After more than two years confined in a cell with only a cot, Nosenko was released and given a false identity. He became an adviser to the CIA and the FBI for $35,000 a year and a lump sum payment of $150,000 for his trouble.

The papers indicate that the CIA regularly confined defectors for interrogation, but only outside the United States, and the agency was concerned that the detention of the Soviet defector might violate kidnapping laws. “The possibility exists that the press could cause undesirable publicity if it were to uncover the story,” David H. Blee, chief of the Soviet Bloc Division, wrote in a memo.

Other disclosures:

  • The CIA conducted surveillance on numerous journalists, including Brit Hume, now an anchor for Fox News. Hume was working for investigative columnist Jack Anderson when he, Anderson and other Anderson associates were put under surveillance in 1972 after Anderson published a column, considered inside the agency as highly damaging, reporting that the CIA was “tilting” toward Pakistan in its Middle East operations.

Another journalist who was placed under surveillance was Michael Getler, then the intelligence reporter for The Washington Post. There was no indication that the CIA conducted any illegal wiretaps or other unlawful operations against Getler.

  • From 1963 to 1973, the CIA authorized and funded “behavioral modification” research on Americans without their consent. The research primarily involved observation of their reactions in public, but some of it involved reactions to undisclosed drugs, the documents report.
  • In fiscal 1971 and 1972, “Agency funds were made available to the FBI.” No further details are given on what this account was for.
  • The CIA investigated plans to disrupt the 1972 national political conventions and provided operational support — inside the United States, where such activities are the purview of the FBI — for Secret Service operations.

For the Republican convention in Miami, the agency ran name checks on foreign nationals and set up a safe house for the Secret Service. For Nixon’s renomination in San Diego, it ran name checks on all hotel and convention employees, noting, “We anticipate there will be several thousand names to be checked.”

  • In May 1973, Angleton reported that the CIA had looked into the operations of the Investors Overseas Service for White House counsel John Dean.

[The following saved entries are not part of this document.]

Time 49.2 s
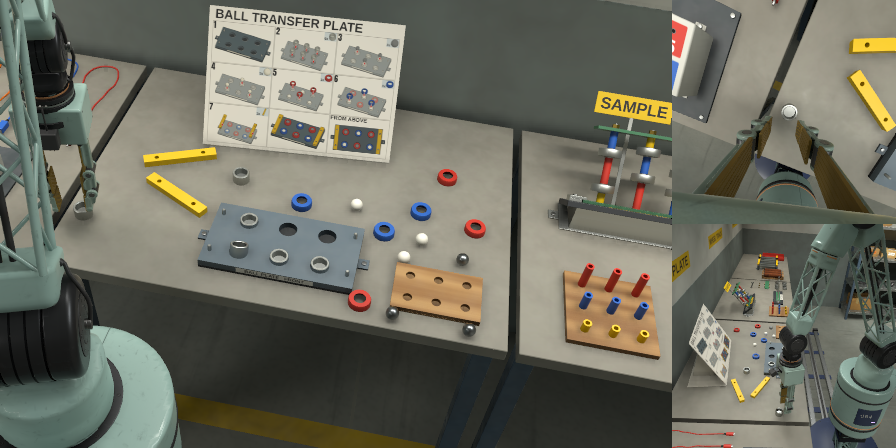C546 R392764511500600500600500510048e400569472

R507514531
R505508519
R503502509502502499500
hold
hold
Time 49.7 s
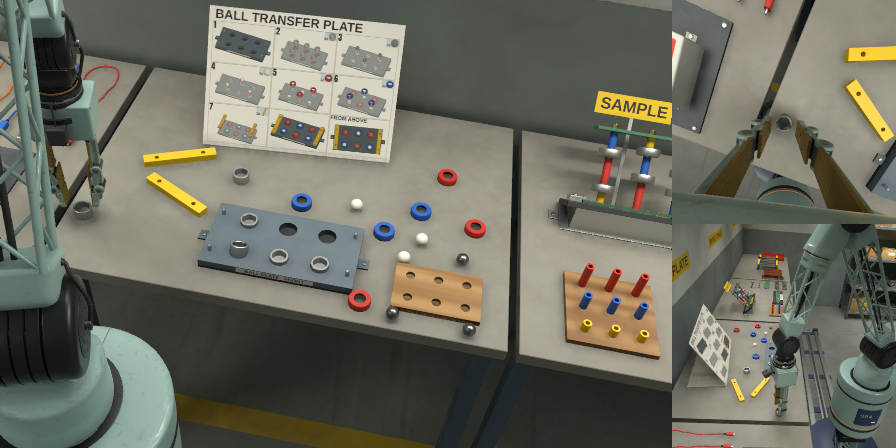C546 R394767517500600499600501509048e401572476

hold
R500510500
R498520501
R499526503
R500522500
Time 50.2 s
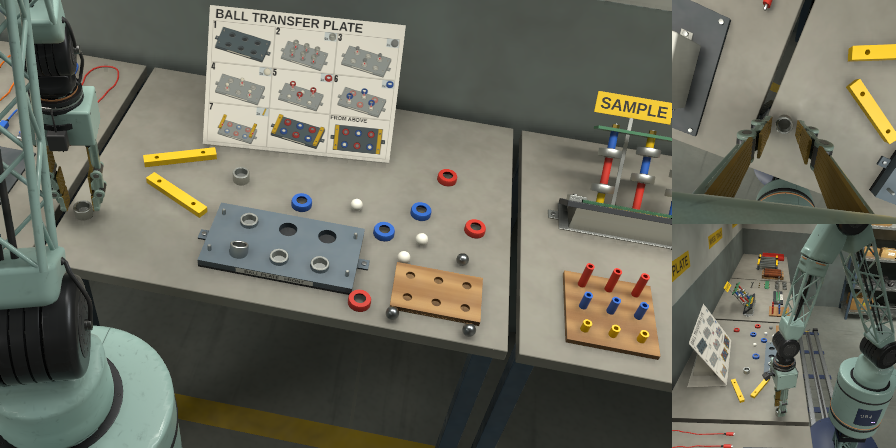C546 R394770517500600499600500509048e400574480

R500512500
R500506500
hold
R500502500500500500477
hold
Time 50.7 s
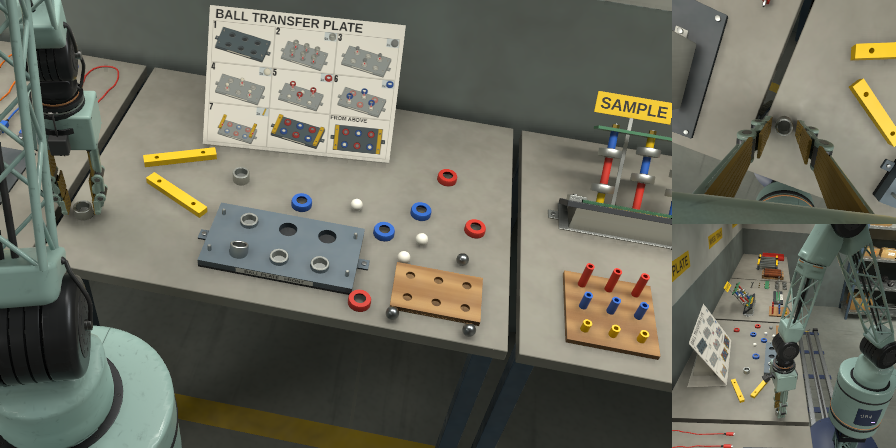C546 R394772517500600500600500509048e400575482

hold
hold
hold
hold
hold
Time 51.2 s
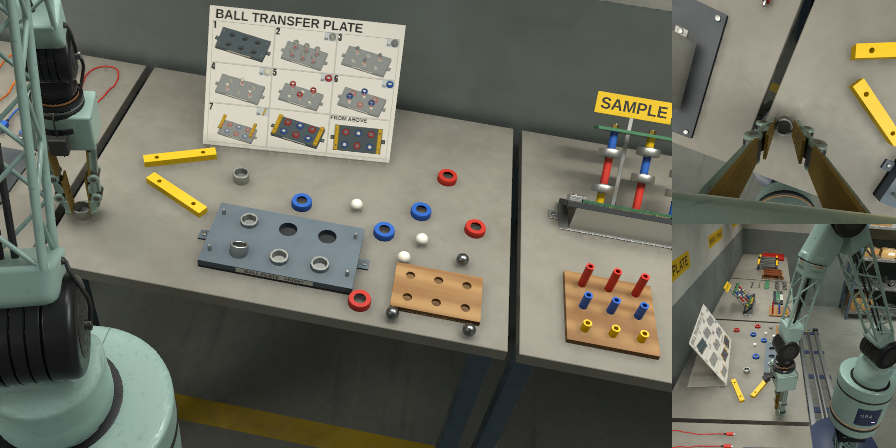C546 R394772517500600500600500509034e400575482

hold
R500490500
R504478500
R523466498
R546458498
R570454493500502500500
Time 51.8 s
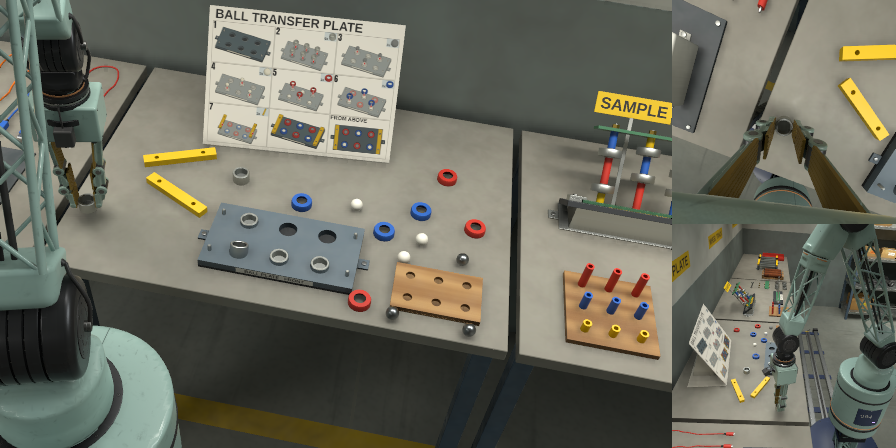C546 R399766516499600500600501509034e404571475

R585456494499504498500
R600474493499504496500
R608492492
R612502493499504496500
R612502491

The company employed President Richard Nixon’s nephew, and Dean was concerned that the connection could generate “adverse publicity,” Angleton wrote.

Six reports were eventually generated, which the CIA channeled to Dean, now a prominent critic of the Bush administration, through Fred Fielding, who serves President Bush in Dean’s old job of White House counsel. The nature of the reports is not disclosed.

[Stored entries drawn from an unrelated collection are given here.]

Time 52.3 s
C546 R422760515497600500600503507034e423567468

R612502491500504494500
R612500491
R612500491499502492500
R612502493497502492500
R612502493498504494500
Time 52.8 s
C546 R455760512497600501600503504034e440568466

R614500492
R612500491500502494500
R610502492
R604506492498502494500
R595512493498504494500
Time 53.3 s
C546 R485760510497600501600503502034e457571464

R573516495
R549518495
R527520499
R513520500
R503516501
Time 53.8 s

CIA director’s unusual literary pursuits
The papers also include some disclosures that can only be described as odd.

In 1972, Colby submitted an article for publication in the Sunday newspaper supplement Parade, titled “Should Lesbians Be Allowed to Play Professional Football?” Parade Editor Lloyd Shearer replied in a letter in April that he found the article “intriguing” and planned to publish it “in a future issue.”

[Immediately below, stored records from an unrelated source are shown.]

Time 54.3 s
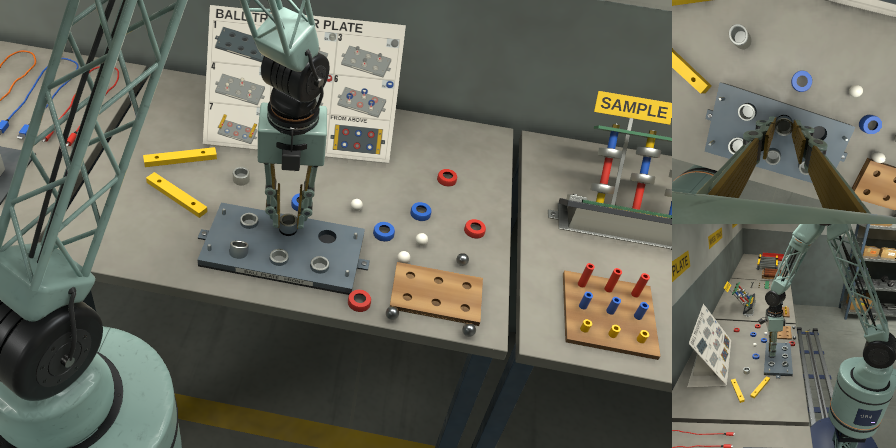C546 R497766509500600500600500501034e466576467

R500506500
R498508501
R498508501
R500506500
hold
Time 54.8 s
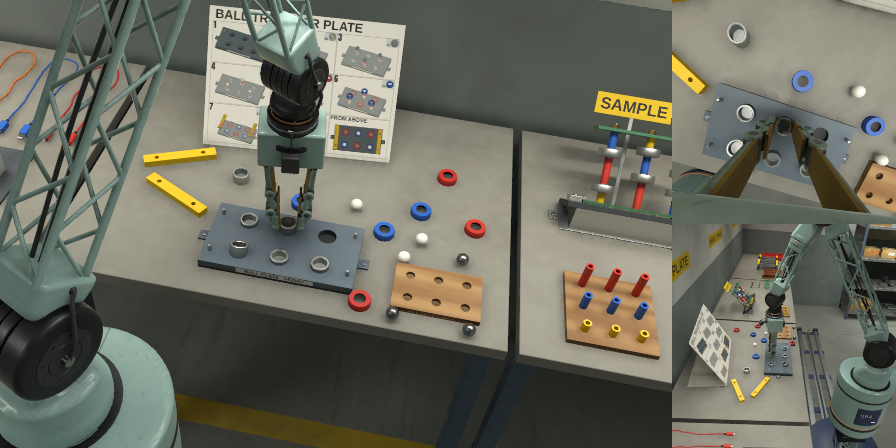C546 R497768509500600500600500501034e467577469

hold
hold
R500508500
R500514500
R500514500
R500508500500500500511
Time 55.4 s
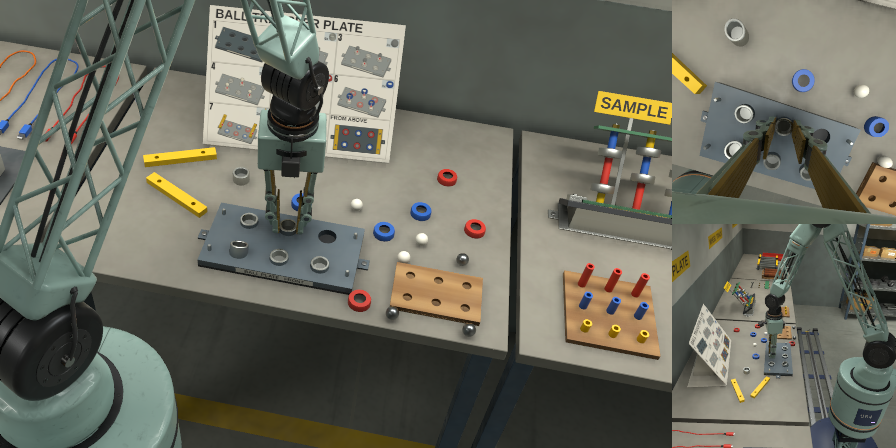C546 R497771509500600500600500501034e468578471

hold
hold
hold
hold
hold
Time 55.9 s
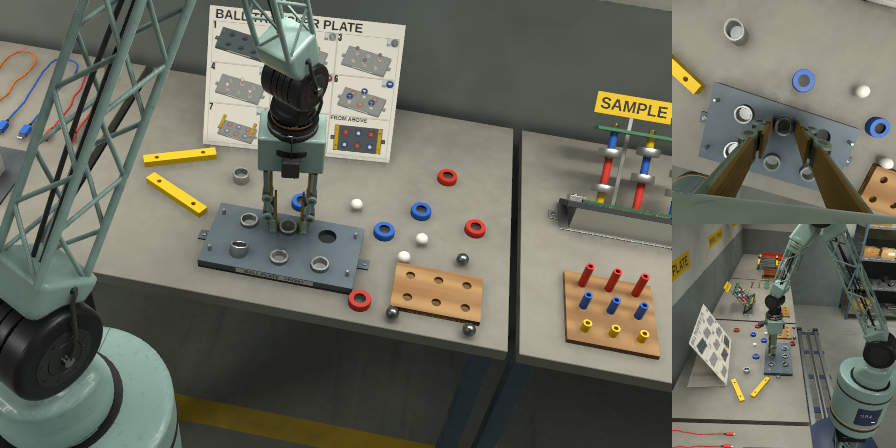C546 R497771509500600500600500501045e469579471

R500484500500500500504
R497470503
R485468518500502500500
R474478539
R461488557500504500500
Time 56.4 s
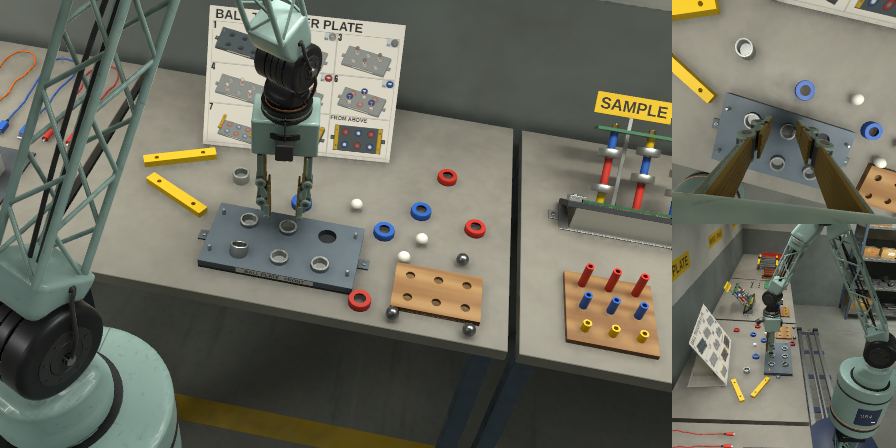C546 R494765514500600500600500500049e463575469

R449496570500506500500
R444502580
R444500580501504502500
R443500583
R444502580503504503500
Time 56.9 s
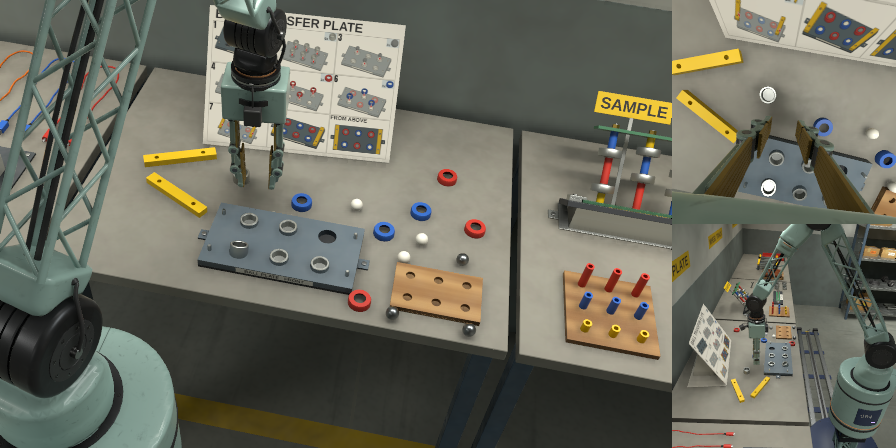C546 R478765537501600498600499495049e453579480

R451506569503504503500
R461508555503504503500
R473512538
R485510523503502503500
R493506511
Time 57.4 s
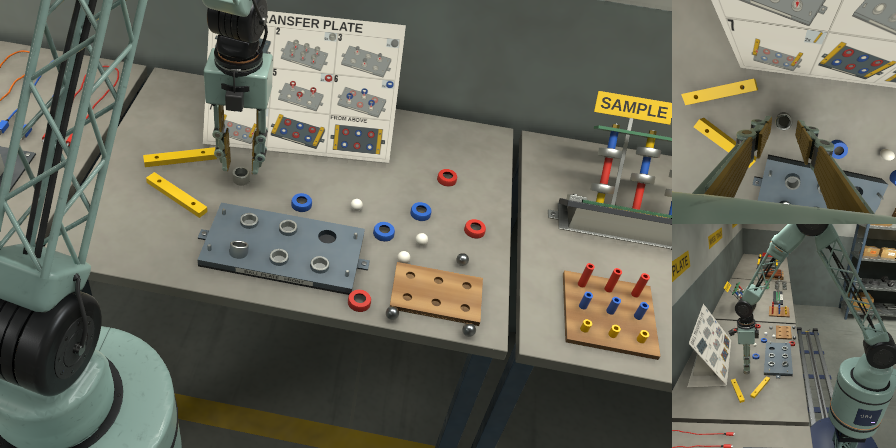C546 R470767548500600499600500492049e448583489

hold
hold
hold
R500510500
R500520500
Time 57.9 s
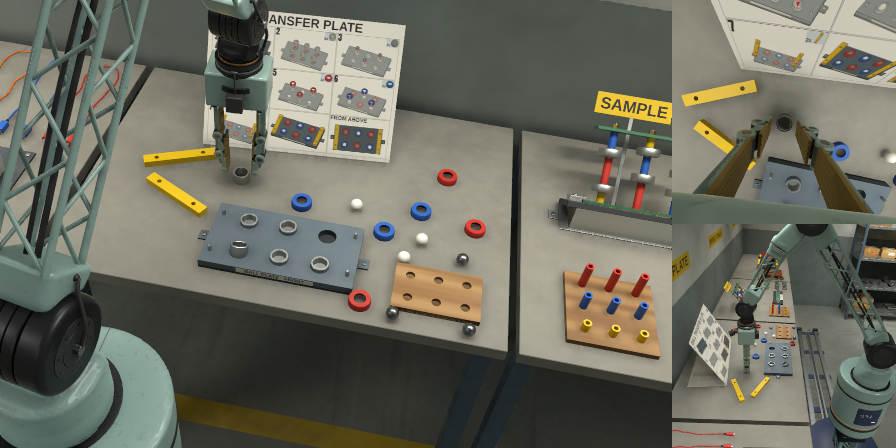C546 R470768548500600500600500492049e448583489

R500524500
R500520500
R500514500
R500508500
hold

And we learn that some in the agency were also exasperated by Secretary of State Henry Kissinger, who made frequent demands on the CIA, the papers reveal. One memo, dated May 7, 1973, complains about the “inordinate amount of time” and “fairly sizeable amount of money that has been expended in support of these measures.”

The 693 pages of CIA disclosures were turned over in 1975 to three investigative panels — special House and Senate committees and a commission headed by then-Vice President Nelson Rockefeller. Much of the material has since seen the light of day, but Tuesday marked the first time the CIA had publicized its clandestine past.

In his address last week, to a conference of historians, Hayden acknowledged that the papers “provide a glimpse of a very different time and a very different agency.”